I am trying to load a model trained using the trainer class. Here is the script that I used to load the saved model. However, I get different outputs each time I reload the model. Here is the code
import torch
from transformers import BertForSequenceClassification, BertTokenizer
class ModelPredictor:
def __init__(self, model_path, model_name):
self.model = BertForSequenceClassification.from_pretrained(model_path, return_dict=False)
self.tokenizer = BertTokenizer.from_pretrained(model_name,
cache_dir='/data/hfacecache')
self.model.eval() # Enters evaluation mode
def predict(self, name):
test_name_prompt = 'Tell me this persons race: ' + name
inputs = self.tokenizer(test_name_prompt, padding=True, truncation=True, max_length=512, return_tensors="pt")
# with torch.no_grad():
with torch.no_grad():
outputs = self.model(**inputs)
predictions = torch.nn.functional.softmax(outputs[0], dim=-1)
predicted_class_index = torch.argmax(predictions[0]).item()
predicted_class_label = self.model.config.id2label[predicted_class_index]

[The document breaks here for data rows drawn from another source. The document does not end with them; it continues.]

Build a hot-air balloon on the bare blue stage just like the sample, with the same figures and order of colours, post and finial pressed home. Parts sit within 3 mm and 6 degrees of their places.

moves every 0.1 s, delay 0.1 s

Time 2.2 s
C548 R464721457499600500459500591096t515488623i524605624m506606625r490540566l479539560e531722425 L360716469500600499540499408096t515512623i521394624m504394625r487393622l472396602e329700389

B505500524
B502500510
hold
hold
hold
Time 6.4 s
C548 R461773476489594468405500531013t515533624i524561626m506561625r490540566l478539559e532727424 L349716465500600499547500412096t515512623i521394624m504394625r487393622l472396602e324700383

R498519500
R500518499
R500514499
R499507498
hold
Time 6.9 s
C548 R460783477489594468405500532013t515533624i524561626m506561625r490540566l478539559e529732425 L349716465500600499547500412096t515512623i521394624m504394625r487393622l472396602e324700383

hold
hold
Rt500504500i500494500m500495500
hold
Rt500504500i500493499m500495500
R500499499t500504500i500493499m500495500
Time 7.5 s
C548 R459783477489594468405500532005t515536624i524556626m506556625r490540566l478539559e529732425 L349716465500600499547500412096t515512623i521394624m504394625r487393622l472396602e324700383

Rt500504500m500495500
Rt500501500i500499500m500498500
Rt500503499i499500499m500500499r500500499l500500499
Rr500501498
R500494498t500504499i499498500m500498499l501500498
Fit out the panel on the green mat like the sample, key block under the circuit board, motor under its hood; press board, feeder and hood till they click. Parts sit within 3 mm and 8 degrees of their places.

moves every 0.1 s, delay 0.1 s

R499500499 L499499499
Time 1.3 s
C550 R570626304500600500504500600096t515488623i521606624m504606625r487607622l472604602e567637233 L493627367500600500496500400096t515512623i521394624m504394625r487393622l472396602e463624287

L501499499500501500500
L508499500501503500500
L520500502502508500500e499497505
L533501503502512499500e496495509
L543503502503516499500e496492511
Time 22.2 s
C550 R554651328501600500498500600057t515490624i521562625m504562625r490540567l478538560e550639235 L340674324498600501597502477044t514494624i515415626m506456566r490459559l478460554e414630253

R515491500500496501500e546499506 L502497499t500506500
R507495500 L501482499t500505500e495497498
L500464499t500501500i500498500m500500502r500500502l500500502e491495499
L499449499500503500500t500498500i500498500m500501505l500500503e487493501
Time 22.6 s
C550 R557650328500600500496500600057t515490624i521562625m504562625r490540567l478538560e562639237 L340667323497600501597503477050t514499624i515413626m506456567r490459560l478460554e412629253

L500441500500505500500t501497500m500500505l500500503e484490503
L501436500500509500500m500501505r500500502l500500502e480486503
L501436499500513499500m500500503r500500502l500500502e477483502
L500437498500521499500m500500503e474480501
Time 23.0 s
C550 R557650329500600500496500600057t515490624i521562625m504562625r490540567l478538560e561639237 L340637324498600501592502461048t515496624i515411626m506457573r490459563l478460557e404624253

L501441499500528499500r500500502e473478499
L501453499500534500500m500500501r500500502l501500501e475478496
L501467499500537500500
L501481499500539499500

return predictions, predicted_class_label
Evaluation
#%%
model_path = "/output/checkpoint-30"
model_name = "bert-base-uncased"
predictor = ModelPredictor(model_path, model_name)
name_testing = "Joe Doe"
predictions, predicted_class_label = predictor.predict(name_testing)
print(predicted_class_label)
print(predictions)
This is the output
Asian
tensor([[0.1894, 0.1887, 0.3228, 0.2991]])
#%%
model_path = "/output/checkpoint-30"
model_name = "bert-base-uncased"
predictor = ModelPredictor(model_path, model_name)
name_testing = "Joe Doe"
predictions, predicted_class_label = predictor.predict(name_testing)
print(predicted_class_label)
print(predictions)
This is the output
White
tensor([[0.2871, 0.2415, 0.2611, 0.2102]])
I am not sure why this is happening despite loading the pre-trained model and setting the model in evaluation mode.